While workers had already voted in favor of the strike last week, negotiations between Local 218 of the Bakeries, Confectionery, Tobacco and Flour Mills union and PepsiCo, the parent company of Frito Lay, continued with the aim of come to an agreement.

The union leadership and leadership reached a two-year tentative deal this week, but about 400 of its members rejected it after two days of voting, which culminated on Saturday.

Union members criticized the company for the working conditions at the factory and pushed for a wage increase in their next deal.

After:Members of the local Frito-Lay union in Topeka have just voted in favor of the strike. Here is what we know.

Mark Benaka, trade manager for Local 218, said the vote was “overwhelming” in his opposition to the proposed deal, which would have resulted in a 2% pay rise, as well as limits on mandatory overtime, among others.

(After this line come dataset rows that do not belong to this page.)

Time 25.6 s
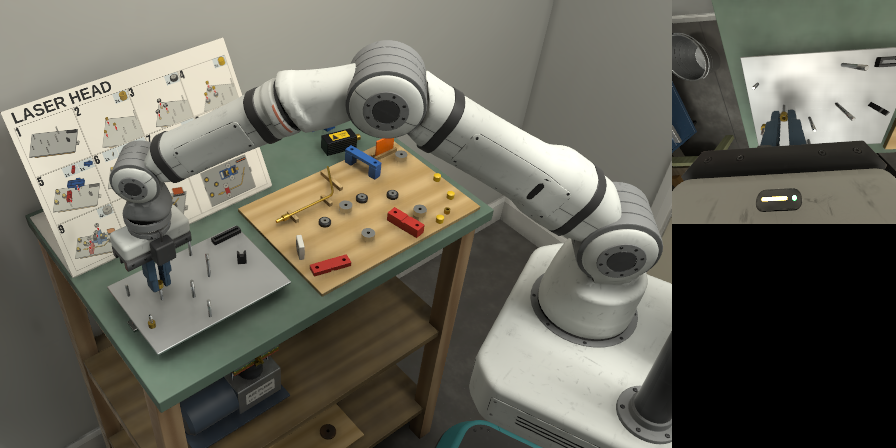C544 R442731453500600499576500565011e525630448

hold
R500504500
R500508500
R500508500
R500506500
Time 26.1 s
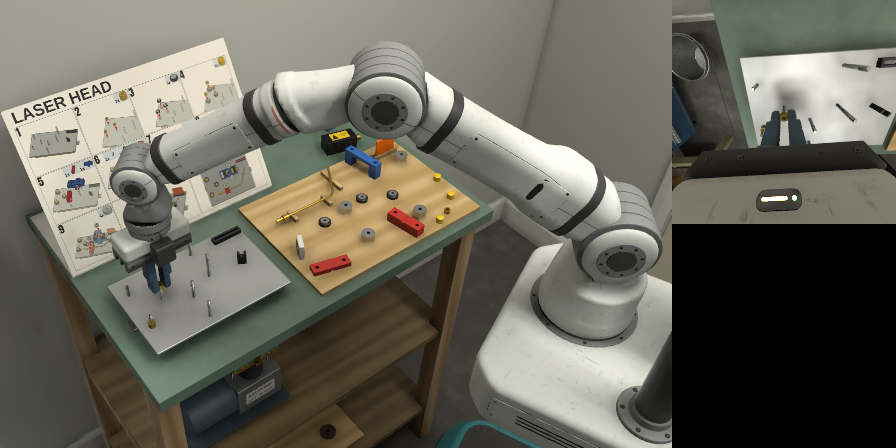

While Benaka noted that management retracted on the overtime element after the initial opposition, he said members likely thought the salary package was not enough as they voted against the offer. .

“It was very decisive,” said Benaka. “Obviously we’re a long way off on the discretion imposed on employees over the last ten years. Basically they’re not going to take it anymore.”

Benaka said last month that this would be the first time since the union was formed in 1973 that a strike had taken place.

The workers were operating under a two-year deal that expired in September 2020 and was extended until Sunday.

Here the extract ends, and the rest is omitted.